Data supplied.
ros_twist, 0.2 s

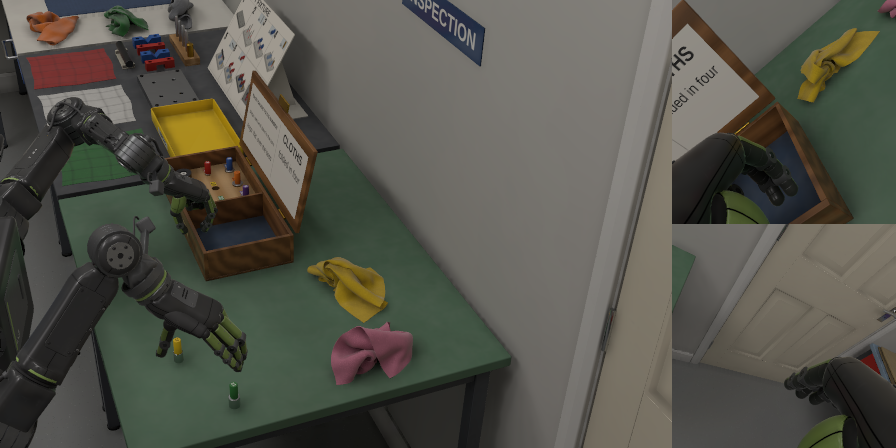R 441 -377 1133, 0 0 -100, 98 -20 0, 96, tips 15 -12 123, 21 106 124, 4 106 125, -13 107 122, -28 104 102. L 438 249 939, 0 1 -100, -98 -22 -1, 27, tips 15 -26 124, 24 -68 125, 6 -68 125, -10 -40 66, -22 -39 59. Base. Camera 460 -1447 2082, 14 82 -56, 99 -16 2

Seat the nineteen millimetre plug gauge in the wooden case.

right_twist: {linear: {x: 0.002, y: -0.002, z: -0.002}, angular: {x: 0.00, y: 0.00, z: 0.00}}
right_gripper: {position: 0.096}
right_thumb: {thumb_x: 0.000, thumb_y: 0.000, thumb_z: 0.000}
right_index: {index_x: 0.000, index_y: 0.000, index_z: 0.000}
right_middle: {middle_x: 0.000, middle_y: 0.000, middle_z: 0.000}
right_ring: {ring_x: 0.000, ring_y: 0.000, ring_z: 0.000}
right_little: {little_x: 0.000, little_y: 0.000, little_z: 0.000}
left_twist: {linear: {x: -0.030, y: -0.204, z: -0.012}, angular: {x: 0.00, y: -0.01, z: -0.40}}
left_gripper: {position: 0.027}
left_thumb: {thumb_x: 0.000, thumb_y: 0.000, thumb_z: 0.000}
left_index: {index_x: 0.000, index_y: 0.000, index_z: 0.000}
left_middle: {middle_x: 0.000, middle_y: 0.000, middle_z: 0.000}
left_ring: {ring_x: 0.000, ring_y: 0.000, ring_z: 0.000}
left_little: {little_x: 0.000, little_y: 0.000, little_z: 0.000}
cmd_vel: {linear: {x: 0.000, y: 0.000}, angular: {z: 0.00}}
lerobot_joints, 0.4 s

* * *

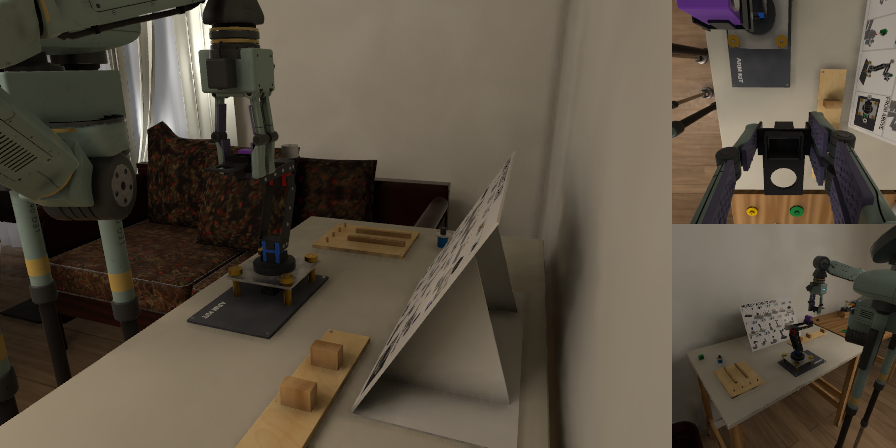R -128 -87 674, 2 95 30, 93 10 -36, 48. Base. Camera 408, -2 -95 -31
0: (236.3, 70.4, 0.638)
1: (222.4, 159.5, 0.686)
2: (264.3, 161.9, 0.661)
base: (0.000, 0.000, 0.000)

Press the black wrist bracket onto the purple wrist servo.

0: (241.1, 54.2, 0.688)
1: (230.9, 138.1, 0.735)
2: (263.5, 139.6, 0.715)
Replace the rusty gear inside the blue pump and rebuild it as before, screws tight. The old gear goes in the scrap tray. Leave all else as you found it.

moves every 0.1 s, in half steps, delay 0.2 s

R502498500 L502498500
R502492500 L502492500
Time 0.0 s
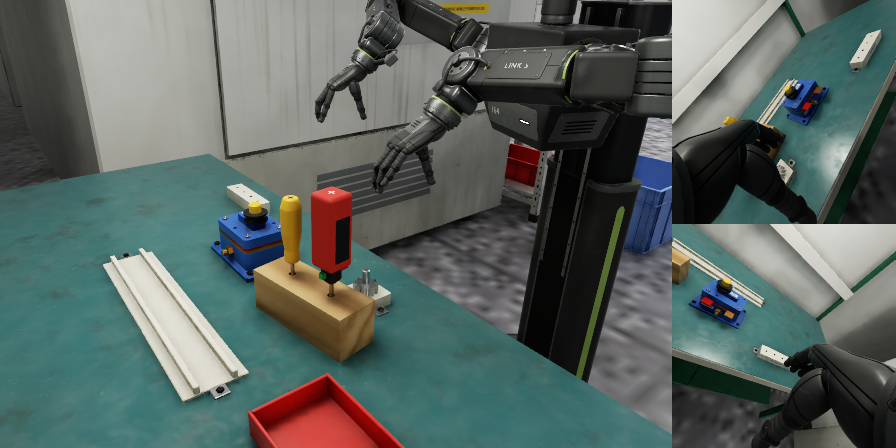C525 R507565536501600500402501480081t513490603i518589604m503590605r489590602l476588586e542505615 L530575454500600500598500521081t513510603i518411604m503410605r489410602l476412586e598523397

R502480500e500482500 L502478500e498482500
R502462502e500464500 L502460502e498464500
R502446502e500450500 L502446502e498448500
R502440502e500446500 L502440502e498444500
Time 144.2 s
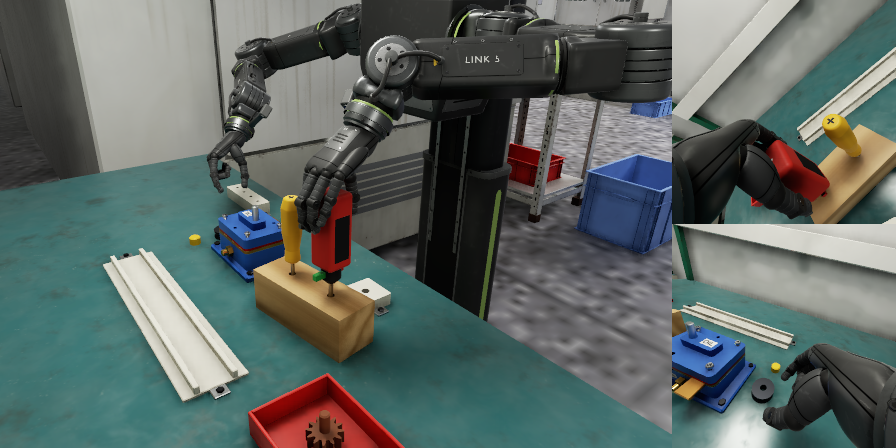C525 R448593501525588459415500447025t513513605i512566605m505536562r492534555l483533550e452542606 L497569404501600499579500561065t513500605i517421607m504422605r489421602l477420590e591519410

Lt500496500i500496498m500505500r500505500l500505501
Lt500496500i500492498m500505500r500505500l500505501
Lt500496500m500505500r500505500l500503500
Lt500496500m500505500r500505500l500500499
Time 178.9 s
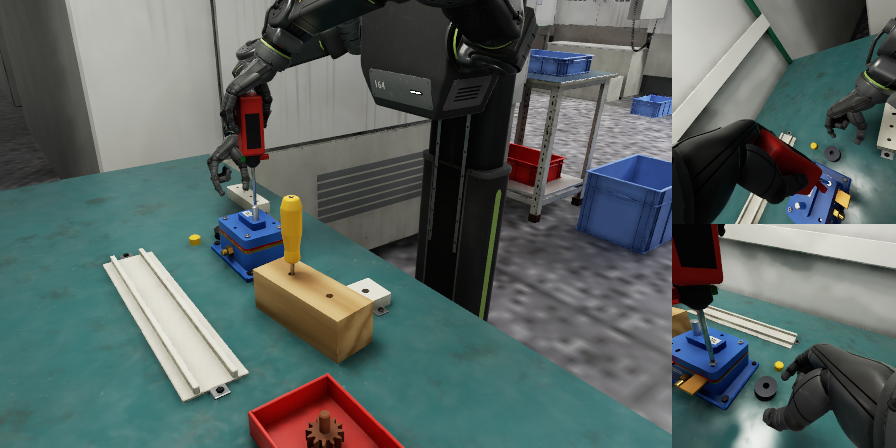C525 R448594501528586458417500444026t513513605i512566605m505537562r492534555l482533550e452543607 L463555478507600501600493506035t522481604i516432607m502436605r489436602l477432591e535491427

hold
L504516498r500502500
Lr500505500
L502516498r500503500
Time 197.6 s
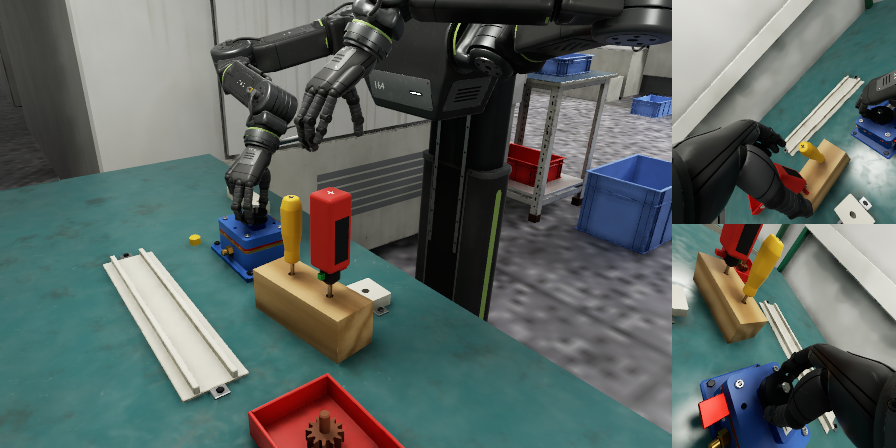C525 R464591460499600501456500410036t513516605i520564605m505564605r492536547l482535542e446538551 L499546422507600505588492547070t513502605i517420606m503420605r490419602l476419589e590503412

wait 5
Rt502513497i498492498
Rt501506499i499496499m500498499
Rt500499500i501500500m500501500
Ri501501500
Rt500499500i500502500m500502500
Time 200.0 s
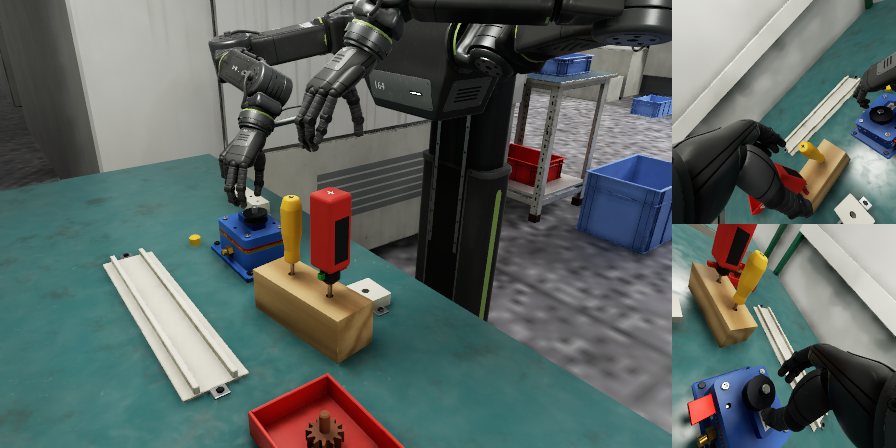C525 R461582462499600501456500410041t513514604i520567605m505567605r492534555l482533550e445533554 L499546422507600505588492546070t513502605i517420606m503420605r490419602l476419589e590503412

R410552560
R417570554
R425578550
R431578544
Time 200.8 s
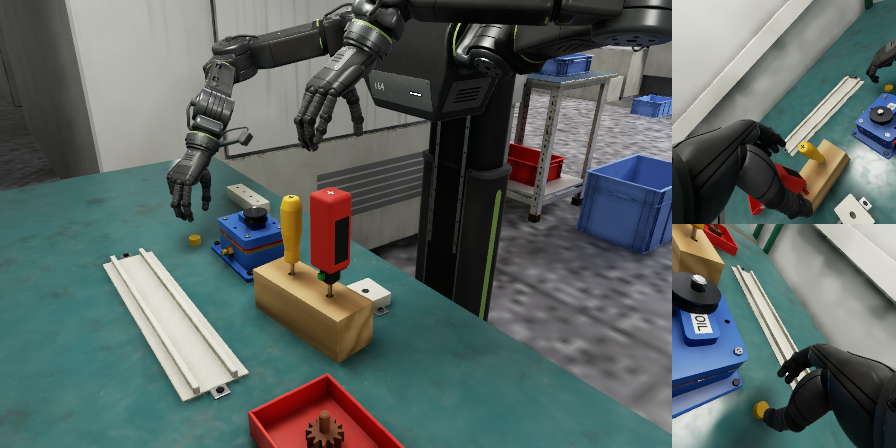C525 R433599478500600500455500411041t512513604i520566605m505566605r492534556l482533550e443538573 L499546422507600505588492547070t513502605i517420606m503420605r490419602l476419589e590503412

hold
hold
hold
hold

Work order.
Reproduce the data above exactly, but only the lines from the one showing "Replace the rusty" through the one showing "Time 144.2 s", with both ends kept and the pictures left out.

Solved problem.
Replace the rusty gear inside the blue pump and rebuild it as before, screws tight. The old gear goes in the scrap tray. Leave all else as you found it.

moves every 0.1 s, in half steps, delay 0.2 s

R502498500 L502498500
R502492500 L502492500
Time 0.0 s
C525 R507565536501600500402501480081t513490603i518589604m503590605r489590602l476588586e542505615 L530575454500600500598500521081t513510603i518411604m503410605r489410602l476412586e598523397

R502480500e500482500 L502478500e498482500
R502462502e500464500 L502460502e498464500
R502446502e500450500 L502446502e498448500
R502440502e500446500 L502440502e498444500
Time 144.2 s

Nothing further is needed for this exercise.